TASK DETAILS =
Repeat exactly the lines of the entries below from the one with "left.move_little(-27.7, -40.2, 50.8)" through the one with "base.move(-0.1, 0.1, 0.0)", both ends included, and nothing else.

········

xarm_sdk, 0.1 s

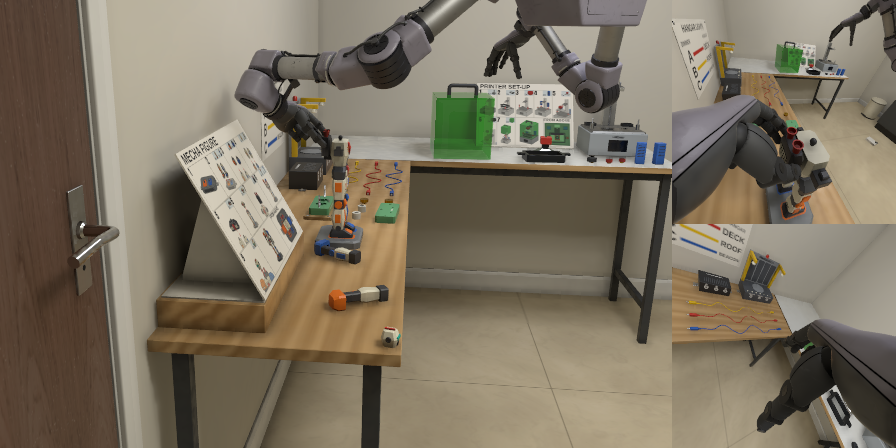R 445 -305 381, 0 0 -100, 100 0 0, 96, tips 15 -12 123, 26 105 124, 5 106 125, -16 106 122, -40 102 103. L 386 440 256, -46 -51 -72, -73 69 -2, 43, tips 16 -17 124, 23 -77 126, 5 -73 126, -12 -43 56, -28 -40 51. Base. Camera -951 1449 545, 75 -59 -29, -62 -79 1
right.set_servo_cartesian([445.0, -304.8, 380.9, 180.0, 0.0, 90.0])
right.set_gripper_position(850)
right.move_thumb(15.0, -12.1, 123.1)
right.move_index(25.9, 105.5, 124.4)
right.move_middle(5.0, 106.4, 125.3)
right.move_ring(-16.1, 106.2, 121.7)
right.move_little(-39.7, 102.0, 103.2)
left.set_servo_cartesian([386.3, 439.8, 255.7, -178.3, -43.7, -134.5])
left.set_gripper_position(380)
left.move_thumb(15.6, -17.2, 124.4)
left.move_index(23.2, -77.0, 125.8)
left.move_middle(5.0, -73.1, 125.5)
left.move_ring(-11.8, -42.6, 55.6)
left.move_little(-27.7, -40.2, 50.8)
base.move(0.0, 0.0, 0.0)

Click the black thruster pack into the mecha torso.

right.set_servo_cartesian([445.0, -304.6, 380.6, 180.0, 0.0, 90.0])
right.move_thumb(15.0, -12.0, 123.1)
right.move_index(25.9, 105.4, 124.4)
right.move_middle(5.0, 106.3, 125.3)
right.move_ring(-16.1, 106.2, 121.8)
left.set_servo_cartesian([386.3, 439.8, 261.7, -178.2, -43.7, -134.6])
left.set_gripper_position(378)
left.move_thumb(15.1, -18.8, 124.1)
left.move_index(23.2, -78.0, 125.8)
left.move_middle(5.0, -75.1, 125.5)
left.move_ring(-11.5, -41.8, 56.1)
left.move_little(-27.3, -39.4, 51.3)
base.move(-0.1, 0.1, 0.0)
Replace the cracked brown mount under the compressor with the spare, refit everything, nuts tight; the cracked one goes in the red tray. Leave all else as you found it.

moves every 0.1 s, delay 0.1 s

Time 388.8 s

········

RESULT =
left.move_little(-27.7, -40.2, 50.8)
base.move(0.0, 0.0, 0.0)

Click the black thruster pack into the mecha torso.

right.set_servo_cartesian([445.0, -304.6, 380.6, 180.0, 0.0, 90.0])
right.move_thumb(15.0, -12.0, 123.1)
right.move_index(25.9, 105.4, 124.4)
right.move_middle(5.0, 106.3, 125.3)
right.move_ring(-16.1, 106.2, 121.8)
left.set_servo_cartesian([386.3, 439.8, 261.7, -178.2, -43.7, -134.6])
left.set_gripper_position(378)
left.move_thumb(15.1, -18.8, 124.1)
left.move_index(23.2, -78.0, 125.8)
left.move_middle(5.0, -75.1, 125.5)
left.move_ring(-11.5, -41.8, 56.1)
left.move_little(-27.3, -39.4, 51.3)
base.move(-0.1, 0.1, 0.0)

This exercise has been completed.